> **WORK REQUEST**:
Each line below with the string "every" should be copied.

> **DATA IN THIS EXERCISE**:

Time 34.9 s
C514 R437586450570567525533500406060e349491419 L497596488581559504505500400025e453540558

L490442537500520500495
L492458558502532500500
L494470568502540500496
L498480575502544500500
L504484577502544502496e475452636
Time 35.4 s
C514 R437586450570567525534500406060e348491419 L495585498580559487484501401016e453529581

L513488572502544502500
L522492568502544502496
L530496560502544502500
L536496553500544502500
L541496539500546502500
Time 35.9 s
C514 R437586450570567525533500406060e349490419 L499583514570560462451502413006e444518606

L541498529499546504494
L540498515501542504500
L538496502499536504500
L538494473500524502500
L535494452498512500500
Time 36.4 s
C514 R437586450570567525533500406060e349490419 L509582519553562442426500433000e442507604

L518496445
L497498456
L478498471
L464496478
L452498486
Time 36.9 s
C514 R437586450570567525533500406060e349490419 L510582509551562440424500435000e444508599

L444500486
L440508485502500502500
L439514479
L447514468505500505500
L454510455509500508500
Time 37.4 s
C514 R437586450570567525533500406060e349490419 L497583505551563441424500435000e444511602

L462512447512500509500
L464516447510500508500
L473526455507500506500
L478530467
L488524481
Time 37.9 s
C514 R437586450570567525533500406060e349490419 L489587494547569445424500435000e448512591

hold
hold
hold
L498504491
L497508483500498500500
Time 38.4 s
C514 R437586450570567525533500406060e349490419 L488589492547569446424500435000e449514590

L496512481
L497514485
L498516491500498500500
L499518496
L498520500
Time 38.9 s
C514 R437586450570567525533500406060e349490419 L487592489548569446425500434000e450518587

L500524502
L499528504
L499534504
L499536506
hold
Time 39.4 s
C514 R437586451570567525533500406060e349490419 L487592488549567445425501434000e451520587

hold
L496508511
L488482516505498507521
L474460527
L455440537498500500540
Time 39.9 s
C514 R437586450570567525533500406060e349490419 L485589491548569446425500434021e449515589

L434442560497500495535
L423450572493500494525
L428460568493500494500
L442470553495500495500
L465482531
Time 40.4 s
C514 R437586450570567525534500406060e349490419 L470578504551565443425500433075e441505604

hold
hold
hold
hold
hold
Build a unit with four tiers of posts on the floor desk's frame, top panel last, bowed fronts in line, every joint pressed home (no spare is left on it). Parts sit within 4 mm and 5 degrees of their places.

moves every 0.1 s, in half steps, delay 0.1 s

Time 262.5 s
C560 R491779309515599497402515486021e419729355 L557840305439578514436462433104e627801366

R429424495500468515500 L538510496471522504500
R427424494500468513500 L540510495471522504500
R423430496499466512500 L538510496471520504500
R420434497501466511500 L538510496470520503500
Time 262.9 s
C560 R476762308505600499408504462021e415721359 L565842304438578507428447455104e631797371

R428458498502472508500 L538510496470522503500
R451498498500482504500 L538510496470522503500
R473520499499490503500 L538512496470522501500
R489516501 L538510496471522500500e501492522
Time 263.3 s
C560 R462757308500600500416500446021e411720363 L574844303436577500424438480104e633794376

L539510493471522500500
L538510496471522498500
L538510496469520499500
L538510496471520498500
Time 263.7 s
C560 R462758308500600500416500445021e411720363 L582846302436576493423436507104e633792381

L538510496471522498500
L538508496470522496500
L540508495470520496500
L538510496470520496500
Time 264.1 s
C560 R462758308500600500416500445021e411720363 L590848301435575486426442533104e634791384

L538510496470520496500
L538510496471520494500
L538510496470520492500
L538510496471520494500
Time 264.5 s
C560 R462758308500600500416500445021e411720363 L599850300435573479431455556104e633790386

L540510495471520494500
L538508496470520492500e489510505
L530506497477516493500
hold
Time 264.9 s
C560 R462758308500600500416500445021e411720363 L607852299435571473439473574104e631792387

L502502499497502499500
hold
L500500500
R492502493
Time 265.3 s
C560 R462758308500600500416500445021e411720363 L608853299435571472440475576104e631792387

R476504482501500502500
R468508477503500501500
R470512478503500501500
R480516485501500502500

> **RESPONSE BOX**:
Build a unit with four tiers of posts on the floor desk's frame, top panel last, bowed fronts in line, every joint pressed home (no spare is left on it). Parts sit within 4 mm and 5 degrees of their places.
moves every 0.1 s, in half steps, delay 0.1 s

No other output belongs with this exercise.